CSLU: Portland Cellular Telephone Speech Version 1.3, LDC2008S01, ISBN 1-58563-463-8 was created by the Center for Spoken Language Understanding (CSLU) at OGI School of Science and Engineering, Oregon Health and Science University, Beaverton, Oregon. It consists of cellular telephone speech and corresponding transcripts, specifically, 7,571 utterances from 515 speakers who made calls in the Portland, Oregon area using cellular telephones.
Speakers called the CSLU data collection system on cellular telephones, and they were asked to repeat certain phrases and to respond to other prompts. Two prompt protocols were used: an In Vehicle Protocol for speakers calling from inside a vehicle and a Not in Vehicle Protocol for those calling from outside a vehicle. The protocols shared several questions, but each protocol contained distinct queries designed to probe the conditions of the caller's in vehicle/not in vehicle surroundings. Not every caller provided a response to each prompt.

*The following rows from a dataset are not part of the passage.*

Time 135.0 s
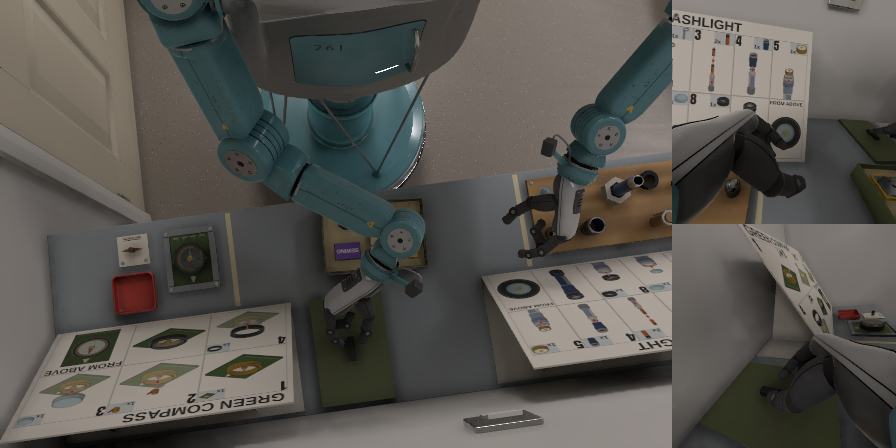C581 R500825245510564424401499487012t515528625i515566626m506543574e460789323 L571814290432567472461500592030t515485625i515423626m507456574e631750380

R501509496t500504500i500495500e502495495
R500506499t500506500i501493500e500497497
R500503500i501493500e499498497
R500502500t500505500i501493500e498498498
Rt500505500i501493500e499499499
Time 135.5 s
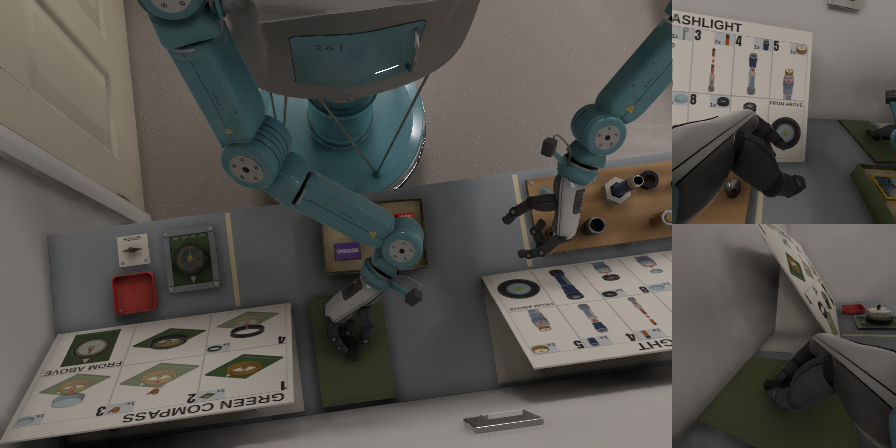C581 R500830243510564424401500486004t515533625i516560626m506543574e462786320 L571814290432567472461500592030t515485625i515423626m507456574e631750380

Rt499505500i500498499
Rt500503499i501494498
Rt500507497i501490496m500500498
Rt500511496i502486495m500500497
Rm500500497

docs/ | The documentation directory. This directory contains further documentation for CSLU: Portland Cellular Telephone Speech Version 1.3. |
labels/ | Phonetic labeling directory. This directory contains phonetic labels and phonetic transcriptions for corresponding speech files. |
misc/ | Miscellaneous directory. This directory contains software tools and scripts. |
speech/ | Speech directory. This directory contains the actual .wav files; there are subdirectories within this directory based on the speaker's ID number. |
trans/ | Transcriptions directory. This directory contains orthographic transcriptions for most of the speech files. |
The speeech data was captured digitally from CSLU's T1 connection and saved as 8 khz, 16-bit linear.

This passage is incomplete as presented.